Tampoco el curso de la Fundación García Morente y el CEU, que acaba de concluir, se ha quedado atrás. En fin, que ha terminado el curso académico y la asignatura pendiente sigue siendo la Educación para la ciudadanía. Nosotros rompemos la disciplina de la objeción y cursaremos periodísticamente esta materia.
El Gobierno ha comenzado su estrategia del miedo y paso atrás. No olvidemos que el miedo forma parte del argumentario más clásico de los gobiernos totalitarios que, en vez de educar a la ciudadanía, a la población, en el ejercicio de la libertad, siembran en la plaza pública la semilla del miedo, del temor al castigo, a las represalias, al ejercicio de la libertad. A los padres se les anuncia que si sus hijos no cursan la asignatura, no recibirán el título escolar. Así de claro. La vicepresidenta del Gobierno se ha rasgado las vestiduras, tan preciosas y originales ellas, y no entiende cómo un grupo de ciudadanos se opone al cumplimiento la ley. Ley serás, si bien haces; si no, no serás ley, decía el aforismo clásico.
La oposición material y formal de más de siete mil padres a la asignatura de Educación para la ciudadanía es la quiebra más grave del Estado español desde la implantación de la democracia. Los augures del Gobierno socialista se están temiendo que la deslegitimación de hecho de la ley educativa y de la capacidad del Estado de organizar el sistema educativo. Esta marea puede alcanzar tal magnitud que ya no les queda más remedio que la amenaza, que, por cierto, es efectiva en los segmentos de población que no tienen recursos para oponerse a tal muestra de estatismo legal consagrado. Este Gobierno no sólo conduce a la sociedad a un callejón ético sin salida sino que está llevando, a marchas forzadas, al Estado a una desintegración sin par que afecta a los ámbitos propios de la definición del Estado, como es el ejercicio de la regulación del orden y de aplicación de los mecanismos para garantizar el bien social.
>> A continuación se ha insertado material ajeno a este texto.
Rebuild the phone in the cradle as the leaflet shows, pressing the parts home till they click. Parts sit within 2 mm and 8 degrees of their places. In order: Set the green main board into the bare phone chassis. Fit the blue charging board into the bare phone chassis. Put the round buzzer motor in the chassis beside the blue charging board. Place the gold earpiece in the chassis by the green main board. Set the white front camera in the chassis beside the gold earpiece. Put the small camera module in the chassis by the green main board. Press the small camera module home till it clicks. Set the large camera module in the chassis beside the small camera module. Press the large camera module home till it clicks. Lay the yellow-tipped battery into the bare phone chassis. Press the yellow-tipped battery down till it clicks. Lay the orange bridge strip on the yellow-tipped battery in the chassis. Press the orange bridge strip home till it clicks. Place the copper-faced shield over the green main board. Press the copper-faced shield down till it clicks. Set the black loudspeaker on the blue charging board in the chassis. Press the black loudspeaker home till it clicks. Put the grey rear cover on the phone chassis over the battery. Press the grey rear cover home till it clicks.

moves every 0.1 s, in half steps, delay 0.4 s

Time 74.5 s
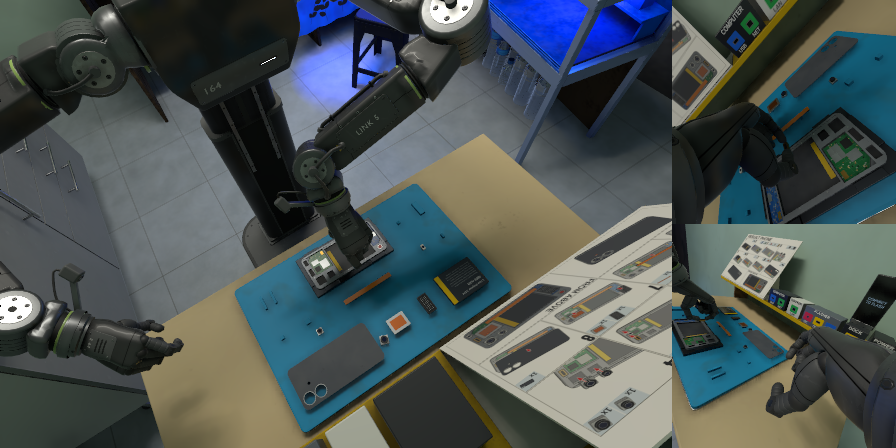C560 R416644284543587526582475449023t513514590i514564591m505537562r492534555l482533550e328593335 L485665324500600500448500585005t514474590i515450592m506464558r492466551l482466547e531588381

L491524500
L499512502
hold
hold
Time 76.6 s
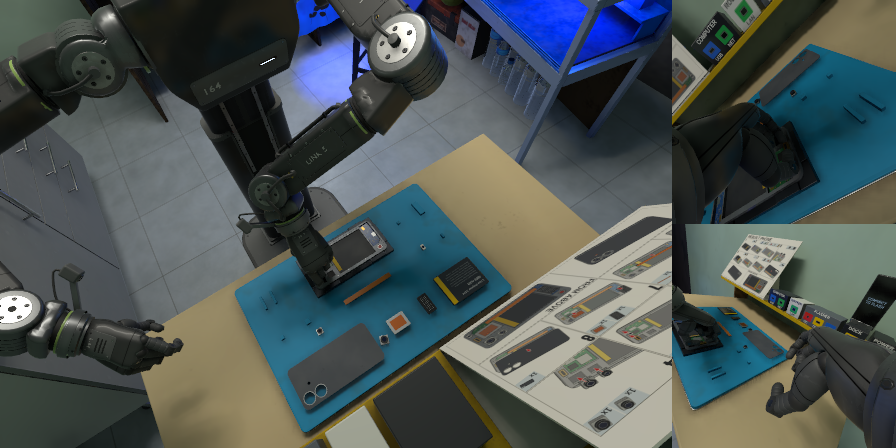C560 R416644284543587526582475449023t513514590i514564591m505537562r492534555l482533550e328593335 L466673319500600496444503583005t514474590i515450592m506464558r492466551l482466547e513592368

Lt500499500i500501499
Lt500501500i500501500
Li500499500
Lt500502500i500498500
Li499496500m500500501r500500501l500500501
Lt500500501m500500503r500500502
La clave del conflicto con la Educación para la ciudadanía no es la de una Iglesia que se opone al Gobierno, como ha querido hacer ver un destacable paria del socialismo patrio; ni mucho menos. Es el ejercicio de la libertad efectiva de los padres a ejercer un derecho, reconocido por la Constitución, frente a una inaceptable intromisión del Estado que se convierte en un Estado educador de una moral tan arbitraria y patética como la del Gobierno que la insufla.
De antiguo viene la pugna entre el pensamiento cristiano, quizá el único crítico de verdad, junto con ciertas corrientes liberales, contra el Estado. No debemos olvidar, siguiendo el magnífico y actualísimo libro de Hugo Rahner, Iglesia-Estado en la primitiva Iglesia, que hay dos principios que los cristianos nunca olvidan en su relación con el Estado. El primero es que, desde el inicio, la Iglesia ha reconocido en el Estado legítimo una forma establecida por Dios de la vida social de los hombres, con una desconfianza terrena consciente de los peligros que una defensa demasiado celosa del Estado a la Iglesia constituye para la libertad de ésta. Y, segundo, que la lucha entre la Iglesia y el Estado conduce al creyente a la altura de miras en el día futuro, máxime cuando el Estado se configura a partir de la ocupación de espacios propios de la cosmovisión antropológica que subyacente a toda Revelación. San Ambrosio diría aquello de que "se encuentra más alegría de ser perseguidos por los emperadores que amados por ellos".
Como afirmó el H. Echternach, en un clásico tratado sobre Iglesia y Estado, "la Iglesia occidental conquista su libertad ante el Estado, cuando osa afrontarlo en nombre del mandato divino. Ella ha debido ganarse su independencia a precio de pruebas cada vez más duras. Toda la historia de la Europa occidental nace de esta polaridad entre poder espiritual y mundano... Todo aquello que separa la Iglesia occidental de la oriental tiene sus raíces en la idea occidental de la libertad. Sólo en el espacio de a libertad, que es el resultado de esta pluralidad dolorosa, puede la Iglesia decir el anuncio y cumplir su misión". Sólo en un espacio de libertad, los cristianos podrán ser buenos cristianos y buenos ciudadanos.